『リアル1/2』『うつしみの手』/明治カナ子

リアル1/2 (光彩コミックス)

リアル1/2 (光彩コミックス)

うつしみの手―リアル1/2 (光彩コミックス)

うつしみの手―リアル1/2 (光彩コミックス)

明治カナ子の作品には日本のわらべうたのような雰囲気がある。「かごめかごめ」「とおりゃんせ」「ずいずいずっころばし」「はないちもんめ」などのわらべうたは子供が遊びながら歌うものでありながら、その調べも歌詞も意味深長かつ陰鬱で独特の不気味さを覚える。明治カナ子の漫画を読んでいると、夜中にわらべうたを聞いているような気分になる。可愛らしい絵柄なのに作品は底の見えない暗い穴のようで、それがわらべうたの世界観となんとなく重なる。


「リアル1/2」のシリーズを読んでいると、わらべうたの中でも「かごめかごめ」がぐるぐる回る。母親に圧迫されるあまり潔癖症になってしまった陸、その陸への想いに囚われている兄の潮。二人とも囚われているのなら囚われっぱなしで大人しくしていれば良いものを、その想いで自分をがんじがらめに縛りつけて、縛りつけたまま風船みたいにふわふわ頼りなくそのへんを流れているから妙なすれ違いが生じて、そんな二人が明治カナ子独特のほの暗い世界でひたすらセックスしているのを見ていると「かーごのなーかのとーりーはー いーついーつでーやーるー」とあの陰鬱なわらべうたを歌いたくもなる。
明治カナ子の漫画には妙な閉塞感と息苦しさがあるのだが、このシリーズはとくに閉じ込められている感が強くて、その世界観が「かごめかごめ」と似通っているような気がする。陸が夢遊病であることもありしばしば夢の中の世界が出てくるんだけど、その掴み所のない宙ぶらりんで不安定な世界には「夜明けの晩」や「うしろの正面」という矛盾した言葉の羅列がしっくりと収まると思う。読んでいて鬱になる、とまではいかないんだけど、もっとうまくやればいいのにとは思う。この二人、お互いしか見えていないくせにお互いを半分くらいしか見てないんだもん。そんなところもリアル1/2って感じ。
『リアル1/2』で始まり『うつしみの手』で終わるというのはというのはすごくうまいなあと思う。というかちゃんと現実(うつしみ)で終わってくれて良かった。あとは早く大きくなって立派な攻になるだけだ。がんばれ!

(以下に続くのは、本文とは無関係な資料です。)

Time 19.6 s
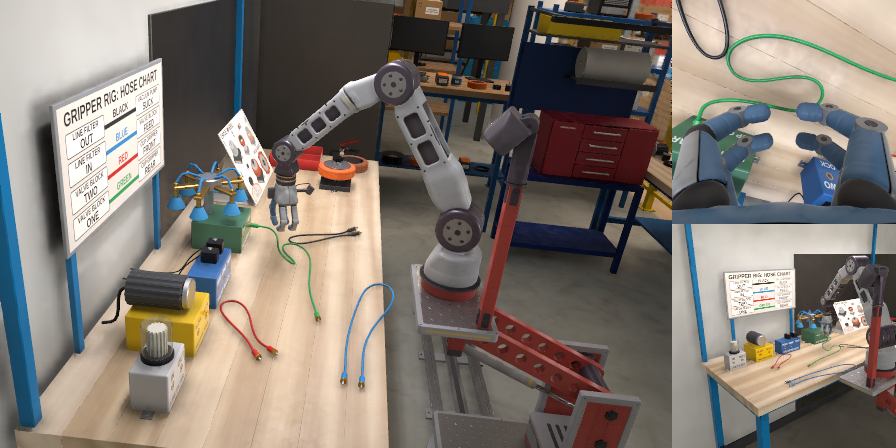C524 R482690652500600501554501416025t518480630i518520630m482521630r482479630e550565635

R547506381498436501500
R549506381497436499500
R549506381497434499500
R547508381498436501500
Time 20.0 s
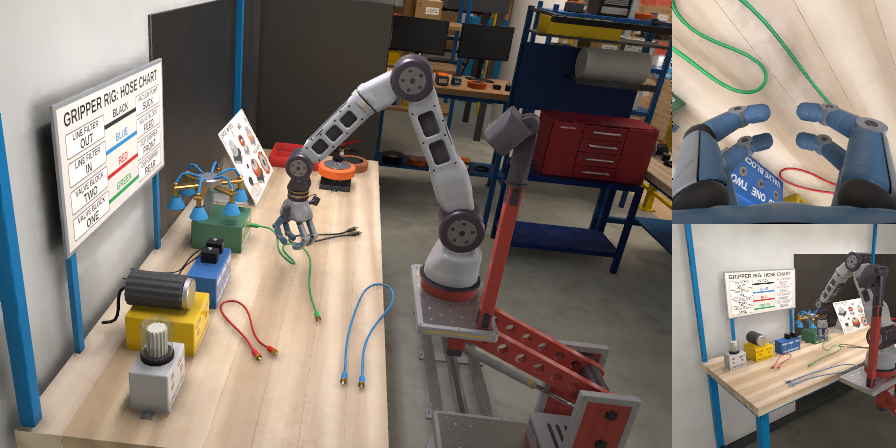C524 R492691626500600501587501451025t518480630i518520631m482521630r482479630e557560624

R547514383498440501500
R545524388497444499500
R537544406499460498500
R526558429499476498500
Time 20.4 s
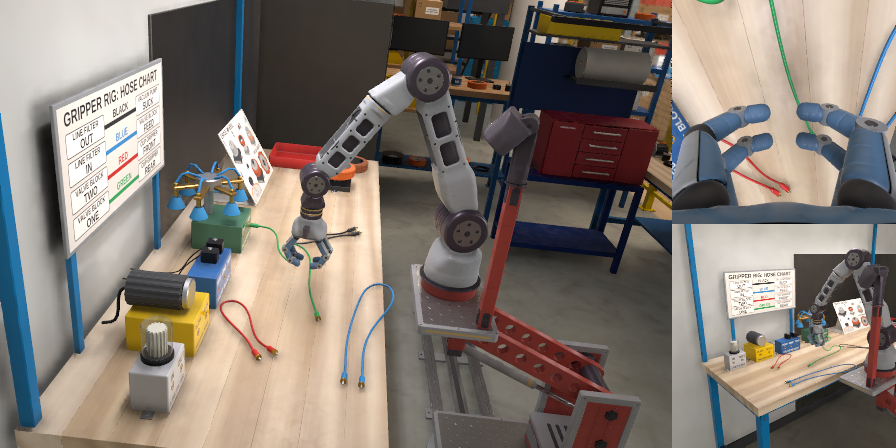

『うつしみの手』には「リアル1/2」シリーズ以外に短編がいくつか入っていたんだけど、一番最後に収録されていた麗人の作品が絵も物語もこなれていてよかった。こういうの好きよ。麗人だから絶対麗奴的なエロもなかったし。絶対麗奴ガクブル。創刊号の表紙、まだ覚えてるよ!光彩ガクブル!麗人いいじゃない。明治てんてーには麗人をおすすめする。バンブーコミックは装丁が上品な上に遊び心(カバー剥がしたところに漫画がある。これがあるだけで100円多く払っていい)もあるのでおすすめ!どう明治てんてー?(どうと言われても……)

SMなBLよりもこの人の男性向けの成人コミックが読みたいなあ。ほのぼのしてるらしいし、明治てんてーの書く女の子はかわいいと思う。でも絶版っぽい。